Die Bahn favorisiert eine Brücke, die etwa einen Kilometer in Richtung Ahrensburg vom Bahnübergang Grävinghorst entfernt liegen könnte. Sie soll von dem Grundstück Hamburger Straße 179 aus, auf dem seit mehr als 40 Jahren der Gebrauchshundesportverein (GHSV) Ahrensburg zu Hause ist, die Gleise überqueren und in eine Straße übergehen, die dicht an der Bahntrasse bis zum ehemaligen Bahnwärterhäuschen führt. Verworfen wurde die alternative Streckenführung durchs Tunneltal zur geplanten großen Brücke beim Braunen Hirsch. Diese kostengünstigere Lösung einer Straße, die ohne eigenes Brückenbauwerk auskäme, erwies sich als nicht umsetzbar, weil das Tunneltal EU-Naturschutzgebiet mit Fauna-Flora-Habitat-Status und zudem archäologisches Grabungsgebiet ist.

Für den Hundesportverein bedeutet die Planung das Aus

Auch der Bau einer Unterführung sei abgewogen worden, komme aber aus wirtschaftlichen und technischen Gründen nicht in Frage. Die DB Netz will mit einer Spannbetonbrücke mit etwa sechs Meter Fahrbahnbreite und einer lichten Höhe von ungefähr 5,75 Meter planen. Laut Vorplanung könnte sie auf der großen Wiese des Gebrauchshundesportvereins gegründet und von der Hamburger Straße (die ehemalige B 75) her angefahren werden. Klar ist, dass dann kein Platz mehr für den 1976 gegründeten GHSV wäre.
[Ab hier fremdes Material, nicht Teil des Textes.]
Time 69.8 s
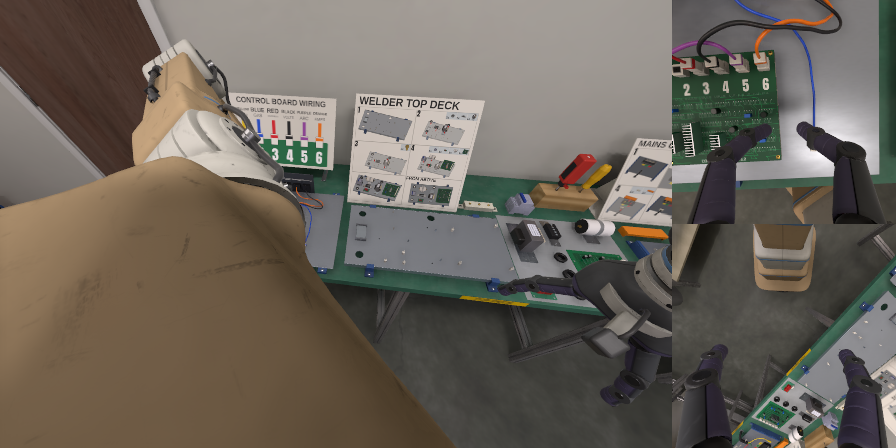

Für den Hundesportverein wäre es wohl das Aus, denn die Vereinsmitglieder halten es für eher unwahrscheinlich, dass sie eine neue Fläche zu ähnlichen Konditionen in der Region fänden.
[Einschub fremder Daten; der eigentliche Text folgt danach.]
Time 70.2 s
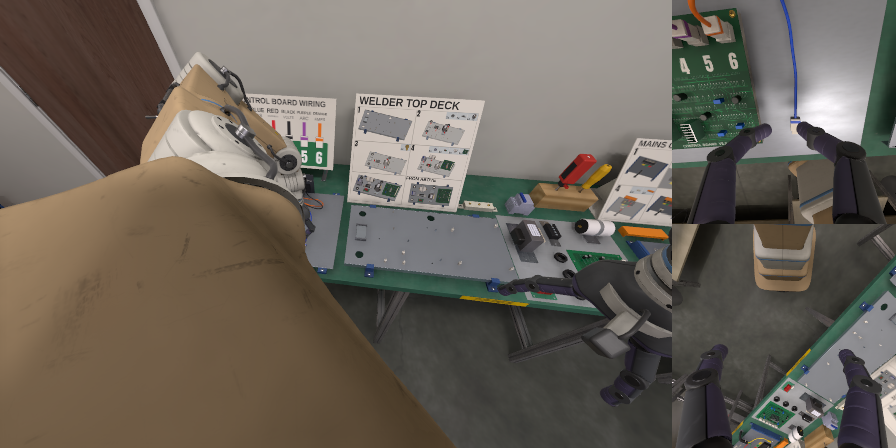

Der Plan, Brücke und etwa ein Kilometer Straßenanschluss zu bauen, mag die praktikabelste Lösung sein, aber es ist ein erschreckend hoher und teurer Aufwand für einen bescheidenen Zweck. Deshalb dürfte die Bahn auch noch eine weitere Alternative verfolgen, nämlich Entschädigungszahlungen für das ehemalige Bahnwärterhäuschens und die landwirtschaftlichen Nutzflächen auszuhandeln – im Falle einer Einigung wäre keine Querung an dieser Stelle mehr notwendig. „Grundsätzlich sind wir mit Anwohnern und Anrainern im ständigen Dialog und versuchen konstruktive Lösungen herbeizuführen“, sagt ein Bahnsprecher dazu diplomatisch. Die Bewohnerin des Hauses am Grävinghorst möchte auf Abendblatt-Anfrage keine Stellungnahme abgeben.